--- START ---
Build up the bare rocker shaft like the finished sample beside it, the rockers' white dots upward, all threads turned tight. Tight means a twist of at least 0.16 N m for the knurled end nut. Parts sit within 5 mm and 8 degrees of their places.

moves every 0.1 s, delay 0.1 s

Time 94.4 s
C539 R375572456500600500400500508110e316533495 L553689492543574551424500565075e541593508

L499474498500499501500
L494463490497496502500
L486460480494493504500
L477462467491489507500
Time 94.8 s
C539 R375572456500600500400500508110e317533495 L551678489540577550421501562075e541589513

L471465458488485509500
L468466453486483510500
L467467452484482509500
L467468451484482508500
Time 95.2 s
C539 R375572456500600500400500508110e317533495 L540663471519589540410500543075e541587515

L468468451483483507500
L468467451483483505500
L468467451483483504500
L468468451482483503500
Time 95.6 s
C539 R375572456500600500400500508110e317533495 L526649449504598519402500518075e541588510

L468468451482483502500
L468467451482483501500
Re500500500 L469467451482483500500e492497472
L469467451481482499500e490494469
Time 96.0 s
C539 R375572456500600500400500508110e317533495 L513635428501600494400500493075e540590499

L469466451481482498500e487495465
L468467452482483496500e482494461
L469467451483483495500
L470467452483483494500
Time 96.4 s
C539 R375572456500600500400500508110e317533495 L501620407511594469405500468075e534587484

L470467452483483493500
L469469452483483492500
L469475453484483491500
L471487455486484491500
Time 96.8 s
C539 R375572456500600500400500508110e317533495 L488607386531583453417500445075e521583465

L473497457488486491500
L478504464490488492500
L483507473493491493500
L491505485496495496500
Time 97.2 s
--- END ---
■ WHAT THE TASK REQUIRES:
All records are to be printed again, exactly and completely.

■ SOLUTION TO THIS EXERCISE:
Build up the bare rocker shaft like the finished sample beside it, the rockers' white dots upward, all threads turned tight. Tight means a twist of at least 0.16 N m for the knurled end nut. Parts sit within 5 mm and 8 degrees of their places.

moves every 0.1 s, delay 0.1 s

Time 94.4 s
C539 R375572456500600500400500508110e316533495 L553689492543574551424500565075e541593508

L499474498500499501500
L494463490497496502500
L486460480494493504500
L477462467491489507500
Time 94.8 s
C539 R375572456500600500400500508110e317533495 L551678489540577550421501562075e541589513

L471465458488485509500
L468466453486483510500
L467467452484482509500
L467468451484482508500
Time 95.2 s
C539 R375572456500600500400500508110e317533495 L540663471519589540410500543075e541587515

L468468451483483507500
L468467451483483505500
L468467451483483504500
L468468451482483503500
Time 95.6 s
C539 R375572456500600500400500508110e317533495 L526649449504598519402500518075e541588510

L468468451482483502500
L468467451482483501500
Re500500500 L469467451482483500500e492497472
L469467451481482499500e490494469
Time 96.0 s
C539 R375572456500600500400500508110e317533495 L513635428501600494400500493075e540590499

L469466451481482498500e487495465
L468467452482483496500e482494461
L469467451483483495500
L470467452483483494500
Time 96.4 s
C539 R375572456500600500400500508110e317533495 L501620407511594469405500468075e534587484

L470467452483483493500
L469469452483483492500
L469475453484483491500
L471487455486484491500
Time 96.8 s
C539 R375572456500600500400500508110e317533495 L488607386531583453417500445075e521583465

L473497457488486491500
L478504464490488492500
L483507473493491493500
L491505485496495496500
Time 97.2 s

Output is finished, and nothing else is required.